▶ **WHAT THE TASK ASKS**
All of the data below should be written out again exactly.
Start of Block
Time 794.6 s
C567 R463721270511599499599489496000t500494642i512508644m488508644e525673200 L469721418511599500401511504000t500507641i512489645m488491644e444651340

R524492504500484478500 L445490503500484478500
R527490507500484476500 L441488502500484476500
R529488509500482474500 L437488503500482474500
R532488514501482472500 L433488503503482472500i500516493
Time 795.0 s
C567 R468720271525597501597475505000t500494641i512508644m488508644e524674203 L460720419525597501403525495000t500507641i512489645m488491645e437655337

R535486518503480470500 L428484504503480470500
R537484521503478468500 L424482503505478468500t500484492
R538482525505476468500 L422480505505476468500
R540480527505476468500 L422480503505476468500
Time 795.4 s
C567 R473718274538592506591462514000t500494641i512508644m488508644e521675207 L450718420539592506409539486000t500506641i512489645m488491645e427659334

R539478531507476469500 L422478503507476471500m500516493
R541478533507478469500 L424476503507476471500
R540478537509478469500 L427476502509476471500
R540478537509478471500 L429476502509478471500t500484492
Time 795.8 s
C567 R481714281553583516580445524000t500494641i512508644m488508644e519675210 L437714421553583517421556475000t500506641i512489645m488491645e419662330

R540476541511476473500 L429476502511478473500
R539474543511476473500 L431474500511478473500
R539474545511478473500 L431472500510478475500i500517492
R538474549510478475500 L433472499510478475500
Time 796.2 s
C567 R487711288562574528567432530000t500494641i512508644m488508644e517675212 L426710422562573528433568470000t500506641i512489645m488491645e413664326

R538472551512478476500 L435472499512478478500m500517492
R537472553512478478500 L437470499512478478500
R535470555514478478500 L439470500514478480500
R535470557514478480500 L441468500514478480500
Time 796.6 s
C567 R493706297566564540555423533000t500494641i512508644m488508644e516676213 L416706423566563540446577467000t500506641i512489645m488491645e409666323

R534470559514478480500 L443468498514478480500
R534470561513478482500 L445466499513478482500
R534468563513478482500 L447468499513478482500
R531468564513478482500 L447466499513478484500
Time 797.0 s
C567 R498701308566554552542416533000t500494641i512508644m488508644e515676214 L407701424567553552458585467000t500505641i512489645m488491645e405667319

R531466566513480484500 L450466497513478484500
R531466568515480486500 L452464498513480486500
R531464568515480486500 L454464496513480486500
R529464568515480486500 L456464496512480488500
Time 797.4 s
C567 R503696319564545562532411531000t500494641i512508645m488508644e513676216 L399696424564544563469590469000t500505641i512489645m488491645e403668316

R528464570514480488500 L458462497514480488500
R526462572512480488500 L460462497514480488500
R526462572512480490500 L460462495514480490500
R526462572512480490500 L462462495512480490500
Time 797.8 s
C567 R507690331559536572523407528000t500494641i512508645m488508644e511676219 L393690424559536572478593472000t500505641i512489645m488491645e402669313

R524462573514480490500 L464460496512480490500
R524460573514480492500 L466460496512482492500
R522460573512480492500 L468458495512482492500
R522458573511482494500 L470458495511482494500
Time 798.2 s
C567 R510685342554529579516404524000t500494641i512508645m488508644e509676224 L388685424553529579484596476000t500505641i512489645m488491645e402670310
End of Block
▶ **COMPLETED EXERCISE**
Time 794.6 s
C567 R463721270511599499599489496000t500494642i512508644m488508644e525673200 L469721418511599500401511504000t500507641i512489645m488491644e444651340

R524492504500484478500 L445490503500484478500
R527490507500484476500 L441488502500484476500
R529488509500482474500 L437488503500482474500
R532488514501482472500 L433488503503482472500i500516493
Time 795.0 s
C567 R468720271525597501597475505000t500494641i512508644m488508644e524674203 L460720419525597501403525495000t500507641i512489645m488491645e437655337

R535486518503480470500 L428484504503480470500
R537484521503478468500 L424482503505478468500t500484492
R538482525505476468500 L422480505505476468500
R540480527505476468500 L422480503505476468500
Time 795.4 s
C567 R473718274538592506591462514000t500494641i512508644m488508644e521675207 L450718420539592506409539486000t500506641i512489645m488491645e427659334

R539478531507476469500 L422478503507476471500m500516493
R541478533507478469500 L424476503507476471500
R540478537509478469500 L427476502509476471500
R540478537509478471500 L429476502509478471500t500484492
Time 795.8 s
C567 R481714281553583516580445524000t500494641i512508644m488508644e519675210 L437714421553583517421556475000t500506641i512489645m488491645e419662330

R540476541511476473500 L429476502511478473500
R539474543511476473500 L431474500511478473500
R539474545511478473500 L431472500510478475500i500517492
R538474549510478475500 L433472499510478475500
Time 796.2 s
C567 R487711288562574528567432530000t500494641i512508644m488508644e517675212 L426710422562573528433568470000t500506641i512489645m488491645e413664326

R538472551512478476500 L435472499512478478500m500517492
R537472553512478478500 L437470499512478478500
R535470555514478478500 L439470500514478480500
R535470557514478480500 L441468500514478480500
Time 796.6 s
C567 R493706297566564540555423533000t500494641i512508644m488508644e516676213 L416706423566563540446577467000t500506641i512489645m488491645e409666323

R534470559514478480500 L443468498514478480500
R534470561513478482500 L445466499513478482500
R534468563513478482500 L447468499513478482500
R531468564513478482500 L447466499513478484500
Time 797.0 s
C567 R498701308566554552542416533000t500494641i512508644m488508644e515676214 L407701424567553552458585467000t500505641i512489645m488491645e405667319

R531466566513480484500 L450466497513478484500
R531466568515480486500 L452464498513480486500
R531464568515480486500 L454464496513480486500
R529464568515480486500 L456464496512480488500
Time 797.4 s
C567 R503696319564545562532411531000t500494641i512508645m488508644e513676216 L399696424564544563469590469000t500505641i512489645m488491645e403668316

R528464570514480488500 L458462497514480488500
R526462572512480488500 L460462497514480488500
R526462572512480490500 L460462495514480490500
R526462572512480490500 L462462495512480490500
Time 797.8 s
C567 R507690331559536572523407528000t500494641i512508645m488508644e511676219 L393690424559536572478593472000t500505641i512489645m488491645e402669313

R524462573514480490500 L464460496512480490500
R524460573514480492500 L466460496512482492500
R522460573512480492500 L468458495512482492500
R522458573511482494500 L470458495511482494500
Time 798.2 s
C567 R510685342554529579516404524000t500494641i512508645m488508644e509676224 L388685424553529579484596476000t500505641i512489645m488491645e402670310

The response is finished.